Choice of fly rod comes down to quality. The better the quality the easier it is to cast. Throughout all of flyfishing nothing ever changes there.

When selecting a fly line for the job you have some flexibility. Either a floating or intermediate sink rate line will be fine. Tailor will hammer popper-style flies quite as readily as they attack a minnow or Deceiver type of fly so if a floating line is the one on hand you can use it quite readily for either surface work or sub-surface action where the fly is allowed to sink prior to the usual strip/stop retrieve.

The reel needs some serious thought. A reliable and smooth drag is a must. Also, this is definitely saltwater work and there could be some spray and wash about the place, so if the reel isn’t a dedicated salt water model the only option is to give it a thorough clean up after use. I believe all fly reels need a wash after saltwater use; it’s only common sense. However, a make-do freshwater one will need a more prolonged clean up which should also include the fly line. It’s a no brainer really.

I don’t see a real need for 300m of backing on a tailor outfit. If the fish can’t be turned within 100m it’s either a definite line class record tailor for the angler or a sneaky but large trevally has come into the fray unannounced. In my experience, 150m of 50lb braid backing is sufficient.

Flies and how to fish them

Flies for tailor need to have a general baitfish profile, which takes in a whole gamut of contenders from various Deceivers through to Clousers and Pink Things. Tailor are not choosy fish; they’re more opportunistic than selective. For this reason, as long as a fly looks generally like a baitfish it should be taken provided you don’t get too carried away with the retrieve and have the fly moving as quickly as if you were targeting mackerel or tuna. An exact imitation of a baitfish is fine if it’s convenient, but it’s certainly not mandatory.

Here’s another tip: although we think of tailor as surface ripping feeders they are not keen on things moving at supersonic speeds. A degree of stop/start in a retrieve will bring most hits.

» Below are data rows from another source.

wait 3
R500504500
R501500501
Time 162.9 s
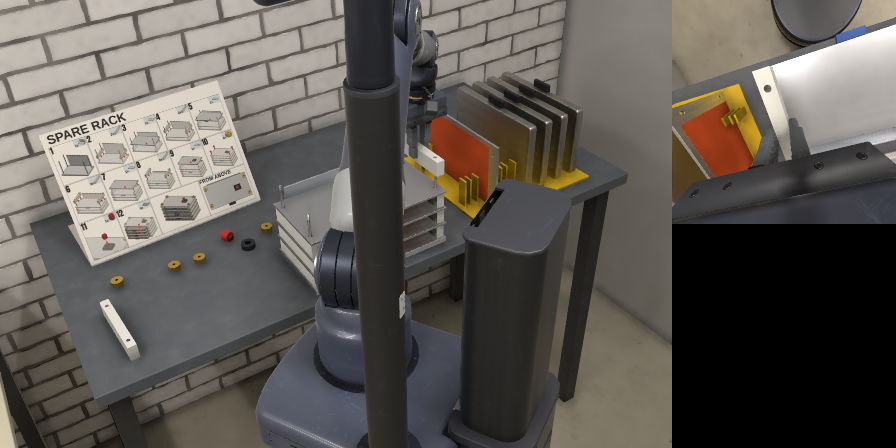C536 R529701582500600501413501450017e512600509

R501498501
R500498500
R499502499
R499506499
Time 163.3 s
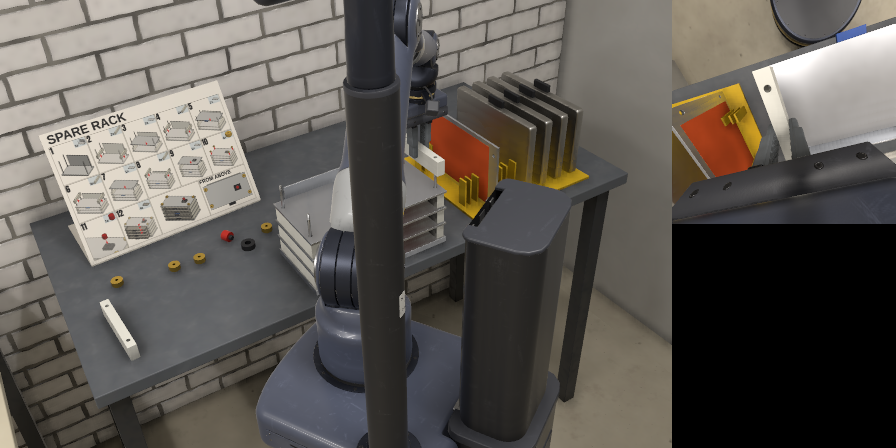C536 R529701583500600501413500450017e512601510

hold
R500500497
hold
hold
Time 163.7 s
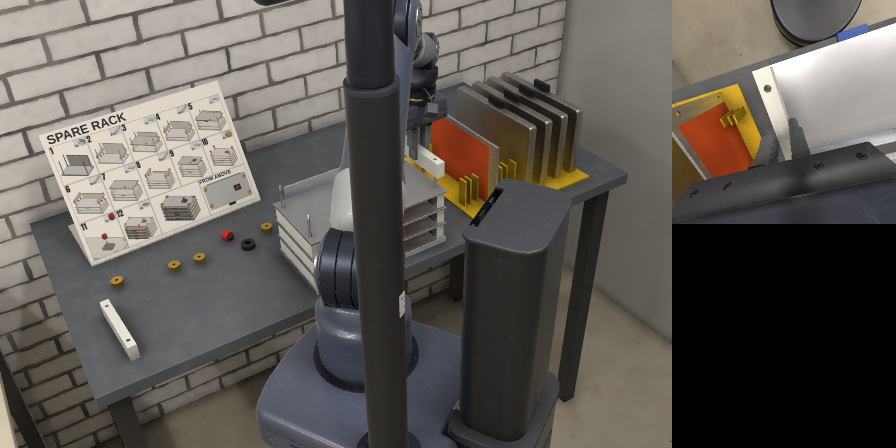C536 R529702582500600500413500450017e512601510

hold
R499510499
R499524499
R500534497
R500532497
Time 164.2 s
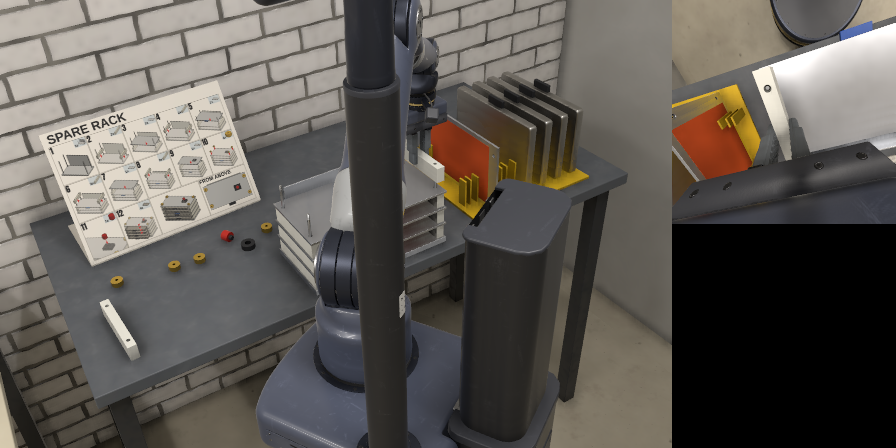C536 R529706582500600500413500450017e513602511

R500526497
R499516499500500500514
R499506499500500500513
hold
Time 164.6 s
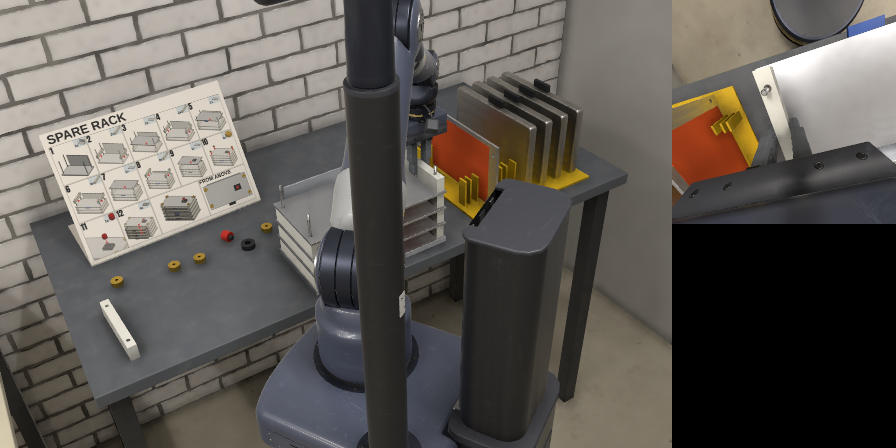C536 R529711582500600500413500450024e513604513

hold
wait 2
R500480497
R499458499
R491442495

If you’re fishing for tailor from the shore, there is one item that’s worth its weight in shining gold: the trusty stripping basket. Keeping the fly line free from tangles is important when trying for some cracker casts with perhaps rough going underfoot, or maybe a series of waves washing about and trying to grab the fly line.

Lastly, don’t be put off from flyfishing for tailor if you don’t have good success straight away. There’s usually a lot more going on below the surface of the water than above. Fishing just on first light or on dusk should pay dividends but it always comes down to having faith and making plenty of casts, retrieving in an enticing but not too fast manner, and keeping slack line out of the equation so that you can easily feel a bite and convert it to a fish on the rod.